Register your own codec at runtime. It immediately becomes available to encode(), decode(), pipeline(), the CLI, and list_formats().

# Simple functional style
stringshift.register_codec(
    "shout",
    encoder=str.upper,
    decoder=str.lower,
)
stringshift.encode("hello", "shout")    # 'HELLO'
stringshift.decode("HELLO", "shout")    # 'hello'

# Class decorator style — cleaner for complex codecs
@stringshift.codec("reverse_words")
class ReverseWords:
    def encode(self, text: str) -> str:
        return " ".join(word[::-1] for word in text.split())
    def decode(self, text: str) -> str:
        return self.encode(text)   # self-inverse

stringshift.encode("hello world", "reverse_words")   # 'olleh dlrow'

# Use in a pipeline
stringshift.pipeline("hello world", [
    "reverse_words_encode",
    "base64_encode",
])

# See all formats including plugins
stringshift.list_formats()
# {'builtin': ['ascii85', 'atbash', 'base16', ...], 'plugins': ['shout', 'reverse_words']}

Error Handling

from stringshift import (
    DecodeError, EncodeError,
    UnknownFormatError, PipelineError,
)

# Bad input for a known format
try:
    stringshift.decode("not!!valid!!", "base64")
except stringshift.DecodeError as exc:
    print(exc.original)    # the input that failed
    print(exc.error)       # the underlying exception

# Requesting a format that doesn't exist
try:
    stringshift.encode("hello", "made_up")
except stringshift.UnknownFormatError as exc:
    print(exc.fmt)         # 'made_up'
    print(exc.available)   # full list of valid format names

# Pipeline step failure
try:
    stringshift.pipeline("hello", ["badstep"])
except stringshift.PipelineError as exc:
    print(exc.step)        # 'badstep'
    print(exc.index)       # 0  (position in the pipeline)

# Auto-detect on truly unrecognisable input
try:
    stringshift.smart_decode("!@#$%^&*()")
except stringshift.DecodeError:
    print("Could not determine encoding")

Legacy Helpers (v1 compatible)

These functions are kept for backward compatibility.

# decode_all: applies URL + HTML + escape-sequence decoding in one pass
stringshift.decode_all("hello%20world")              # 'hello world'
stringshift.decode_all("&lt;b&gt;hi&lt;/b&gt;")     # '<b>hi</b>'
stringshift.decode_all("\\x", fallback="[error]")    # '[error]'  ← invalid escape

# Normalise Unicode
stringshift.normalize_text("café", "NFC")
stringshift.normalize_text("café", "NFD")

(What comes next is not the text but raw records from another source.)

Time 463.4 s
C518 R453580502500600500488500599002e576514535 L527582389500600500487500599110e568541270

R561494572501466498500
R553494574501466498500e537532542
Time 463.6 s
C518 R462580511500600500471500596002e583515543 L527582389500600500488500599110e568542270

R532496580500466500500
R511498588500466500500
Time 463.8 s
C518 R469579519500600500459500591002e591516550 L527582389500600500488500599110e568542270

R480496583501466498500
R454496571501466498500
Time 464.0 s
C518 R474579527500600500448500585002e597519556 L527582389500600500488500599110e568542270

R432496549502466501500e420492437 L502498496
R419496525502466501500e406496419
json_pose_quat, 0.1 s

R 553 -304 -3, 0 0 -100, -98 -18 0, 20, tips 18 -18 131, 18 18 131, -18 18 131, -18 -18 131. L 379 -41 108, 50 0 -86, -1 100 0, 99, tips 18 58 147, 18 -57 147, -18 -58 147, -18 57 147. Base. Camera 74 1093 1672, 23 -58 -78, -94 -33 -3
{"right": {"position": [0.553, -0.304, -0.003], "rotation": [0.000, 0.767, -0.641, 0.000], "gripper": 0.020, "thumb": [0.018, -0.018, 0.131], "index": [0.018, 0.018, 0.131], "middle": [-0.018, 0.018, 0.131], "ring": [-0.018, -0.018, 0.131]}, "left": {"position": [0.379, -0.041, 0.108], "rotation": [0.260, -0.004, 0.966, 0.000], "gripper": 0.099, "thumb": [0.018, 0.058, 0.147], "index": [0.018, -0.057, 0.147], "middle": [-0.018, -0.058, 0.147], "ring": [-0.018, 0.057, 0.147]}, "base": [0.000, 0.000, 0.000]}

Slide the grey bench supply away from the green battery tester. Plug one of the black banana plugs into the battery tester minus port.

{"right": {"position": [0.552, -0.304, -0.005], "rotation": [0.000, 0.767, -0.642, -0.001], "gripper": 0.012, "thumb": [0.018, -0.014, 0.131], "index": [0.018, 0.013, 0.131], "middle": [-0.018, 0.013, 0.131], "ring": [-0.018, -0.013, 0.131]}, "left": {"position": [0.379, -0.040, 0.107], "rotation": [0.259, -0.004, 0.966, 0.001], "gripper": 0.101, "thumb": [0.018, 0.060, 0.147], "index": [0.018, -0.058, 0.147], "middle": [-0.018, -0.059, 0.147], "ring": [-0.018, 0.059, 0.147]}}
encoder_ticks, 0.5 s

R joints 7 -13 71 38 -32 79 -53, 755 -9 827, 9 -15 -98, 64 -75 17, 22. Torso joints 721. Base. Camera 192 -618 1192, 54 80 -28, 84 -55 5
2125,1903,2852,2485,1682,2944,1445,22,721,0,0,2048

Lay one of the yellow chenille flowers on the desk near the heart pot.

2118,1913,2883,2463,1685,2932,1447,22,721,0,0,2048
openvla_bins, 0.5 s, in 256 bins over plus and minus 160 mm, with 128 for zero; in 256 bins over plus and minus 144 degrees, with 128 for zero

# Parallel decode_all over a list
stringshift.batch_decode(["hello%20world", "&amp;foo"])
# ['hello world', '&foo']

Format Reference

Format Encode: "Hi" Notes
base64 SGk= RFC 4648, auto-padded
base32 JBQQ==== uppercase alphabet
base16 4869 uppercase hex
base58 9Ajd Bitcoin alphabet, no 0/O/I/l
base85 LrF Python base64.b85encode
ascii85 9jqo^ Adobe variant
hex 4869 lowercase, strips 0x/spaces/colons on decode
binary 01001000 01101001 8-bit groups, space-separated
url Hi ("Hi!"Hi%21) quote(safe="")
html Hi ("<b>"&lt;b&gt;) full entity escaping
quoted_printable Hi email-safe encoding
punycode caf-dma (for café) IDN domain encoding
uuencode *2&D classic Unix transfer encoding
rot13 Uv letter-only, self-inverse
rot47 w6 all printable ASCII, self-inverse
caesar Jk (shift=1) kwarg: shift (default 13)
atbash Sr A↔Z substitution, self-inverse
vigenere Rr (key="k") kwarg: key (default "key")
xor 62 43 kwarg: key int 0-255 (default 42)
morse .... .. dots, dashes, / for space
nato Hotel India full NATO phonetic alphabet
braille ⠓⠊ Grade 1 Braille
unicode_escape \u0048\u0069 \uXXXX / \xXX sequences
reverse iH self-inverse

Running Tests

pip install pytest
pytest tests/ -v

Contributing

Pull requests are welcome. To add a new codec:

  1. Add encode_<name> and decode_<name> functions to core.py
  2. Register them in ENCODE_REGISTRY and DECODE_REGISTRY
  3. Add a round-trip test in tests/test_core.py
  4. Update the format table in this README

License

MIT — free for personal and commercial use.